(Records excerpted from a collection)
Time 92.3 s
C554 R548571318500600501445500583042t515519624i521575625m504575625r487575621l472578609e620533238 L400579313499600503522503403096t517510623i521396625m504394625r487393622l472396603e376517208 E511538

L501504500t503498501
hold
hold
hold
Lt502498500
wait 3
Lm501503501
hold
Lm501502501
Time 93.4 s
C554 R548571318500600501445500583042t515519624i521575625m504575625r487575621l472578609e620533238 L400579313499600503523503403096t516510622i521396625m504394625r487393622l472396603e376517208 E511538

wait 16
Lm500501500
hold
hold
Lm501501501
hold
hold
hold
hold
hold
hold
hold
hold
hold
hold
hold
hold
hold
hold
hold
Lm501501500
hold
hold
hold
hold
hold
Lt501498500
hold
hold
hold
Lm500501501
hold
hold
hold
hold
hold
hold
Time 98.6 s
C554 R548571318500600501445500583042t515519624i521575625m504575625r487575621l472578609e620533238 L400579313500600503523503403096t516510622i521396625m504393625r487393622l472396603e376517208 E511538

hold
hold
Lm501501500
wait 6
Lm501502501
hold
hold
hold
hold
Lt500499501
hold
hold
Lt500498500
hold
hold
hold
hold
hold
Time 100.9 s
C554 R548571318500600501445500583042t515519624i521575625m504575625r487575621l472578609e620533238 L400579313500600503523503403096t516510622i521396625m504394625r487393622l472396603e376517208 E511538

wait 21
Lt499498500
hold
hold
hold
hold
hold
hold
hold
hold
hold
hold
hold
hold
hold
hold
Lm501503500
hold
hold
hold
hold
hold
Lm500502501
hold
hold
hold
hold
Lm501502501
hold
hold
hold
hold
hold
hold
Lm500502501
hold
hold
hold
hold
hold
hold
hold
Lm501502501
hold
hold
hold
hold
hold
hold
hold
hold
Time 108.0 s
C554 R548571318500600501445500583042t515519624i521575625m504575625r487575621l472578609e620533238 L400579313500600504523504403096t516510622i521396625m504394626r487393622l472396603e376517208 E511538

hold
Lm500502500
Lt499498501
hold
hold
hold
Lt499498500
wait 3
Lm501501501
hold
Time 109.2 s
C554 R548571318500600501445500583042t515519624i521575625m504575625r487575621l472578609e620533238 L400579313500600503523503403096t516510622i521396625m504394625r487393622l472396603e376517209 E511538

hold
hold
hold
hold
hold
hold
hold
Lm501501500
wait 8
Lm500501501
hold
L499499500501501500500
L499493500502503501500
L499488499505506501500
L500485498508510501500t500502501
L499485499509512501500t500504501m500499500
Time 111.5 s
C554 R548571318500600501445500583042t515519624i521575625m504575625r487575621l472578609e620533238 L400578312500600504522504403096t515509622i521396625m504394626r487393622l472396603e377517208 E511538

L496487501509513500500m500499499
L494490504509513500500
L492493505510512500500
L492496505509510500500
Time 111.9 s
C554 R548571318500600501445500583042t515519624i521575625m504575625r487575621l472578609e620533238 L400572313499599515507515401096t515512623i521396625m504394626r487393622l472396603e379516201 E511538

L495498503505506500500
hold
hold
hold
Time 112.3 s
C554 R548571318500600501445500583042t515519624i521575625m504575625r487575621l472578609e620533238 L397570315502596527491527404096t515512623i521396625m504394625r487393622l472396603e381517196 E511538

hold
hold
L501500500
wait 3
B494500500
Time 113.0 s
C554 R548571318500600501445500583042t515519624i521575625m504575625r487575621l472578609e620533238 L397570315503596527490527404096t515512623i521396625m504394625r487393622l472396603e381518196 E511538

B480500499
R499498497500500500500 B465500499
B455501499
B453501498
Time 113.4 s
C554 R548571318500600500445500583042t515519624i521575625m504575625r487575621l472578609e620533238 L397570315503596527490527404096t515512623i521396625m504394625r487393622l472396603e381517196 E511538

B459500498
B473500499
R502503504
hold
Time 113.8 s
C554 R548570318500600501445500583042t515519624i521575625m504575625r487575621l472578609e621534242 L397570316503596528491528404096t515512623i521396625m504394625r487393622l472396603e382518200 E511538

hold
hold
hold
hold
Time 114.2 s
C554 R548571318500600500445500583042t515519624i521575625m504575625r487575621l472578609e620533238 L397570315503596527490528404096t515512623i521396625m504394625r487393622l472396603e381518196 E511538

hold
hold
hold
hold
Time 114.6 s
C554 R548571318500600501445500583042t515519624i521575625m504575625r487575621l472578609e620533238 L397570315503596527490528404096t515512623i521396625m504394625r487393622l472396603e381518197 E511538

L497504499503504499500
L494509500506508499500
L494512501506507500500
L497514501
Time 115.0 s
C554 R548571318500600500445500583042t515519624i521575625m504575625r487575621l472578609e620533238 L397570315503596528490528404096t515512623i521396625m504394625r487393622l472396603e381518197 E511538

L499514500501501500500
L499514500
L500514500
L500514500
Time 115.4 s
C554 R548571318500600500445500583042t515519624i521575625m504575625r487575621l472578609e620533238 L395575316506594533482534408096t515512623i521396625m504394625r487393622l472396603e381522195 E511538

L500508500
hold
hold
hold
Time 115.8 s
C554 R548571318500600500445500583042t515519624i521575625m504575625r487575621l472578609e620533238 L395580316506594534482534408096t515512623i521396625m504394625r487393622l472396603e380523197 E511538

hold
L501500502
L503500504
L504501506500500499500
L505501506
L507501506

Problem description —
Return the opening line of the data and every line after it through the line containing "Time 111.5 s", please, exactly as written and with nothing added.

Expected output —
Time 92.3 s
C554 R548571318500600501445500583042t515519624i521575625m504575625r487575621l472578609e620533238 L400579313499600503522503403096t517510623i521396625m504394625r487393622l472396603e376517208 E511538

L501504500t503498501
hold
hold
hold
Lt502498500
wait 3
Lm501503501
hold
Lm501502501
Time 93.4 s
C554 R548571318500600501445500583042t515519624i521575625m504575625r487575621l472578609e620533238 L400579313499600503523503403096t516510622i521396625m504394625r487393622l472396603e376517208 E511538

wait 16
Lm500501500
hold
hold
Lm501501501
hold
hold
hold
hold
hold
hold
hold
hold
hold
hold
hold
hold
hold
hold
hold
Lm501501500
hold
hold
hold
hold
hold
Lt501498500
hold
hold
hold
Lm500501501
hold
hold
hold
hold
hold
hold
Time 98.6 s
C554 R548571318500600501445500583042t515519624i521575625m504575625r487575621l472578609e620533238 L400579313500600503523503403096t516510622i521396625m504393625r487393622l472396603e376517208 E511538

hold
hold
Lm501501500
wait 6
Lm501502501
hold
hold
hold
hold
Lt500499501
hold
hold
Lt500498500
hold
hold
hold
hold
hold
Time 100.9 s
C554 R548571318500600501445500583042t515519624i521575625m504575625r487575621l472578609e620533238 L400579313500600503523503403096t516510622i521396625m504394625r487393622l472396603e376517208 E511538

wait 21
Lt499498500
hold
hold
hold
hold
hold
hold
hold
hold
hold
hold
hold
hold
hold
hold
Lm501503500
hold
hold
hold
hold
hold
Lm500502501
hold
hold
hold
hold
Lm501502501
hold
hold
hold
hold
hold
hold
Lm500502501
hold
hold
hold
hold
hold
hold
hold
Lm501502501
hold
hold
hold
hold
hold
hold
hold
hold
Time 108.0 s
C554 R548571318500600501445500583042t515519624i521575625m504575625r487575621l472578609e620533238 L400579313500600504523504403096t516510622i521396625m504394626r487393622l472396603e376517208 E511538

hold
Lm500502500
Lt499498501
hold
hold
hold
Lt499498500
wait 3
Lm501501501
hold
Time 109.2 s
C554 R548571318500600501445500583042t515519624i521575625m504575625r487575621l472578609e620533238 L400579313500600503523503403096t516510622i521396625m504394625r487393622l472396603e376517209 E511538

hold
hold
hold
hold
hold
hold
hold
Lm501501500
wait 8
Lm500501501
hold
L499499500501501500500
L499493500502503501500
L499488499505506501500
L500485498508510501500t500502501
L499485499509512501500t500504501m500499500
Time 111.5 s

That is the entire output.